We walked home with our turn of water. Eliza went on down the path over the hill to her house, and I watched her small form slipping and sliding. The buckets splashed water, making the path even slipperier as she went. That night, for the first time, I blew my breath across my bedroom window and scraped a hole in the frost and peered out. Eliza had a lamp burning in Jake’s twine loft, and I was glad she had. It was a sign that at least one of us was sure of her love.
Christmas Eve morning was just another day for me. I was washing the few dishes from my breakfast when I heard a scraping sound just outside my door. It was followed by a light tapping. The door opened, and Eliza stood there. Her face was aglow with life, the cold air, and Christmas spirit.

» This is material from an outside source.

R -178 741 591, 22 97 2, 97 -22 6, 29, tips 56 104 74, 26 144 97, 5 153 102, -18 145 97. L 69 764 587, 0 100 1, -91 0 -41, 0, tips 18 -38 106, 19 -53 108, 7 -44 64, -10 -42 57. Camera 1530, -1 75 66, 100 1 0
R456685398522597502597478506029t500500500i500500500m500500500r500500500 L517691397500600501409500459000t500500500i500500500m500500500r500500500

“I’ve brung you a Christmas tree,” she said gleefully.
“Oh, I wasn’t going to bother with a tree. I never did like the juniper trees poor Tobe brought home.”
“I don’t like juniper trees, either. I’ve brung you a fir tree. Only small, it is, but the sweet smell of it makes up for its size. ’Tisn’t much, but seeing as how I can’t get a gift to Jake, it’s my gift to you, Jake’s mother.” Eliza was bubbling over as she pushed the door open wide. And there upon the frozen ground, white with snow, its pin-boughs tinged with frost, was the prettiest little green tree I had ever seen.
“Gotta go!” Eliza shouted, already running down the path. And I knew she had rushed away before I could deny her wonderful gift. It never came to me to exchange one with her. I had nothing to give her, anyway. I never exchanged Christmas gifts, not anymore. Tobe and I had stopped exchanging Christmas gifts since Jake was born.